Pence also cleared his throat and said very carefully, “But sir, that sounds Racist and castigatingly War Mongering. The Animal Rights and PETA folks will be in an uproar. They’ll say you are trying to drum up an all out War on China and their Bats.”

“Exactly, Mikey, It’ll make a great Distraction Attraction from everything I’ve done wrong or just not cared enough to do at all, and will give the militarily armed American Sheeple something to shoot at other than me ! It’s Genius ! Now, shut up, and let me finish, would you,” Trumpty ordered.

“We must take to the streets - 6 feet apart that is, and in Crowds no larger than ten people - and take to the skies - but please, don’t sneeze or wheeze if you please, because Contagions drip and drop like Viral Bombs with ease !”

“And we just don’t have enough Healthy Health Workers and Staff to handle the so far nonexistent Tests, Ventilators and Labs that we really need to even half way deal with the Viral Tsunami heading our way ! But, have no Fear, because The Donald is here ! And I am a Winner !”

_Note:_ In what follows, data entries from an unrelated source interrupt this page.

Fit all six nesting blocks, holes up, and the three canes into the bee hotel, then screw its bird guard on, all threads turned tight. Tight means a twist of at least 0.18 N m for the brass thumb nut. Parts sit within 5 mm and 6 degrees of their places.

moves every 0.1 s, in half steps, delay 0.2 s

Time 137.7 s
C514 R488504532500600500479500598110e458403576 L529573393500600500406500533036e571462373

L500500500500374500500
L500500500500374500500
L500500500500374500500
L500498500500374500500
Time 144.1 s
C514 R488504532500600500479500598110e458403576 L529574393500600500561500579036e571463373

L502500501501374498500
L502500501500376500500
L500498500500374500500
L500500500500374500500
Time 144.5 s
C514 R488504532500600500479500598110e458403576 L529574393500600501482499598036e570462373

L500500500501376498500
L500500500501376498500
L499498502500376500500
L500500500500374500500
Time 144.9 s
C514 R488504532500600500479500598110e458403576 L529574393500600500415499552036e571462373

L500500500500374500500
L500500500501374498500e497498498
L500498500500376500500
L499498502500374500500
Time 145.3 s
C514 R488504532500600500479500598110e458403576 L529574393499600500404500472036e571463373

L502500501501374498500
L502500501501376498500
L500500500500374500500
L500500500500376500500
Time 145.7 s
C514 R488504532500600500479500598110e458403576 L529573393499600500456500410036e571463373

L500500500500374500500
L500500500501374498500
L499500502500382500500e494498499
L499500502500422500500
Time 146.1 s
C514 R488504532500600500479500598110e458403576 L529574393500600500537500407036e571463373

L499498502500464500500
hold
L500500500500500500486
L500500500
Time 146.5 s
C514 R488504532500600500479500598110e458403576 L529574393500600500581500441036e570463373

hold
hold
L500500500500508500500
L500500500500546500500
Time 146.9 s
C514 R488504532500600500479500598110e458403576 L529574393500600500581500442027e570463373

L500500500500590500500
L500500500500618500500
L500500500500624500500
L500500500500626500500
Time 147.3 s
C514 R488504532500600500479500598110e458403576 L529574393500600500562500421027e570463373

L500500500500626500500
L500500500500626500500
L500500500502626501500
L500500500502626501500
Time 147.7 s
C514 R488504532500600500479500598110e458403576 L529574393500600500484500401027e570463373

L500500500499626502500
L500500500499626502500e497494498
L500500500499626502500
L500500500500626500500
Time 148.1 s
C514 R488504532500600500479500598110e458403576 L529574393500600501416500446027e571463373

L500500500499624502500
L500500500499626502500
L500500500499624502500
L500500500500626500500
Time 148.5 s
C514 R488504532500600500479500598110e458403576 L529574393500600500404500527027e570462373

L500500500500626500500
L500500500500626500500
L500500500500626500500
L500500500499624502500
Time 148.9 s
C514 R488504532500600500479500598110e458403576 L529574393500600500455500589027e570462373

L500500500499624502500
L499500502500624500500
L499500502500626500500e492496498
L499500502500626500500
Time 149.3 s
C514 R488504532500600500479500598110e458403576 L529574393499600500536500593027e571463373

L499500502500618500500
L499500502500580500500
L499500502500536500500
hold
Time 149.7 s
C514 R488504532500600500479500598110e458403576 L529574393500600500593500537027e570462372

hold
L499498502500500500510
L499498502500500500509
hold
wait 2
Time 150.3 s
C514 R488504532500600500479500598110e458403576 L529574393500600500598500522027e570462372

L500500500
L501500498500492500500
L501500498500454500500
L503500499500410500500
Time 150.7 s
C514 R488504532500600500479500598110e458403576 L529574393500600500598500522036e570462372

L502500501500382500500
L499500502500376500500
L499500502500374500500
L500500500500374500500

“Yes, I, King Trumpty, have erected a War Machine that will hit Them - the Other - like a Mighty Wall !”

“I, the Bone Spur Rattlin’ Rich Boy King, have always wanted to command Soldiers and push Ships and Tanks and Guns and Bombs around the World as I please ! Down with slanty-eyed Bats ! Down with the Chinese !”

“And don’t worry about the Bataronavirus Recession we’re already in or the Second Great Depression we’ll be in if “Ole Mitch and His, and My, Republican Senate continue to refuse to Behave, and persist in grousing around in its usual stupidly UnEnlightened and UnEmpathetic Ways !”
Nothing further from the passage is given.